Di Carmine Arice
“Padre mi ricordi nella preghiera”. Quante volte ho sentito questa richiesta da parte di malati incontrati nelle corsie degli ospedali o al termine di colloqui nei quali mi sono stati confidati dolori che appesantivano l’animo di fratelli e sorelle in umanità. La preghiera di intercessione è la forma di orazione più conosciuta, quella che insegnano mamma e papà ai bambini, ma è anche quella più presente nella preghiera liturgica. A fronte di questo ampio uso nella vita della comunità cristiana, la preghiera di intercessione a volte è anche la forma più “contestata” perché ritenuta immatura rispetto all’orazione mentale, la meditazione o l’adorazione. Non mancano, poi, coloro che ritengono non opportuno dire al Padre eterno quello che deve fare per i suoi figli, men che meno pensare di far cambiare idea al Signore o richiamarlo dalla sua distrazione verso situazioni dolorose che rischiano di mettere in dubbio la sua esistenza e la sua bontà.

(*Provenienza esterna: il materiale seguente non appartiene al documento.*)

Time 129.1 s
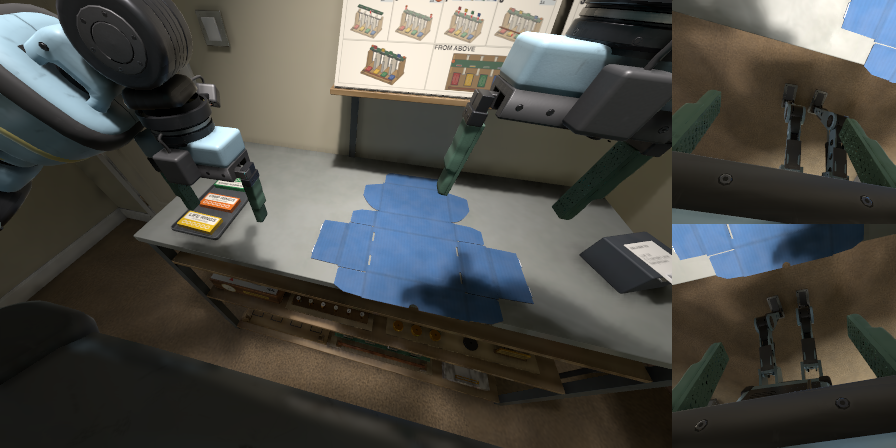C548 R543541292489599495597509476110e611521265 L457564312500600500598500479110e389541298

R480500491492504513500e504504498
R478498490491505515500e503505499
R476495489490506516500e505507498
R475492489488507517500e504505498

Tutto questo ci dice quanto sia complesso parlare della preghiera più frequentemente menzionata, desiderata e praticata dai fedeli, sia da un punto di vista teologico che pastorale. Eppure se diamo uno sguardo alla Scrittura ci accorgiamo subito che la preghiera di intercessione è una delle forme di orazione più presente nella fede del pio israelita. I Salmi sono 150 preghiere ispirate, molte delle quali sono di intercessione per chiedere al Signore che intervenga, benedica, custodisca e a volte persino punisca le malvagità degli uomini. Il discorso sarebbe lungo.

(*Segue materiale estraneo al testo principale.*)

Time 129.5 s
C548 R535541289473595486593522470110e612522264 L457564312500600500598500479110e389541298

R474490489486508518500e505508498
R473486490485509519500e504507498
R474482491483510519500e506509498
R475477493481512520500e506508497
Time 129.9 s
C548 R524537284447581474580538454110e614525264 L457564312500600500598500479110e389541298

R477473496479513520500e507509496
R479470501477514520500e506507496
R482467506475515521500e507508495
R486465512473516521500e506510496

Ancor più sorprendente è il Nuovo Testamento: i vangeli ci narrano che il Cristo intercede presso il Padre doni per i suoi figli, basta considerare la preghiera sacerdotale di Gesù che troviamo al capitolo 17 del Vangelo di Giovanni ove domanda di custodire i discepoli nell’unità, lontani dal maligno e dalla tentazione, e perseveranti nella fede. Alla preghiera di intercessione educa i suoi discepoli (cfr. Lc cap. 11) insegnando a chiedere con insistenza i doni celesti, in particolare lo Spirito Santo. Tutto questo ci rende vigilanti nel dire che la preghiera di intercessione è per persone ancora “immature” nel cammino di fede o che sia una preghiera dalle caratteristiche pagane. Come sempre, le cose di Dio hanno una dimensione di mistero che non sempre si è capaci di comprendere pienamente. Forse ci può aiutare a capire l’importanza della preghiera di intercessione due considerazioni, una di carattere antropologico e l’altra di carattere teologico e spirituale che ora condivido.

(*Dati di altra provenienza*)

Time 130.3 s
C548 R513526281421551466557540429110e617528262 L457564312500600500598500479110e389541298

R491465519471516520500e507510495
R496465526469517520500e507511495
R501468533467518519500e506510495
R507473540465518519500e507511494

Siamo esseri-in-relazione con gli altri uomini e le altre donne che vivono sulla terra e siamo molto più dipendenti gli uni dagli altri di quanto pensiamo. Nella preghiera di intercessione si evidenza, allora, il nostro essere relazione non solo con Dio ma anche con gli altri come pure la nostra solidarietà per la sorte dei nostri fratelli e delle nostre sorelle. Inter-cedere significa “interporsi” fra due parti con una compromissione attiva a favore di un nostro fratello in umanità. La seconda considerazione la faccio riportando un testo straordinario di Benedetto XVI tratto dal Messaggio per la Quaresima del 2012: “I discepoli del Signore, uniti a Cristo mediante l’Eucaristia, vivono in una comunione che li lega gli uni agli altri come membra di un solo corpo. Ciò significa che l’altro mi appartiene, la sua vita, la sua salvezza riguardano la mia vita e la mia salvezza. Tocchiamo qui un elemento molto profondo della comunione: la nostra esistenza è correlata con quella degli altri, sia nel bene che nel male; sia il peccato, sia le opere di amore hanno anche una dimensione sociale. Nella Chiesa, corpo mistico di Cristo, si verifica tale reciprocità: la comunità non cessa di fare penitenza e di invocare perdono per i peccati dei suoi figli, ma si rallegra anche di continuo e con giubilo per le testimonianze di virtù e di carità che in essa si dispiegano”. In questa prospettiva intercedere il dono dello Spirito Santo per i nostri fratelli in umanità è davvero un atto di squisita carità fraterna.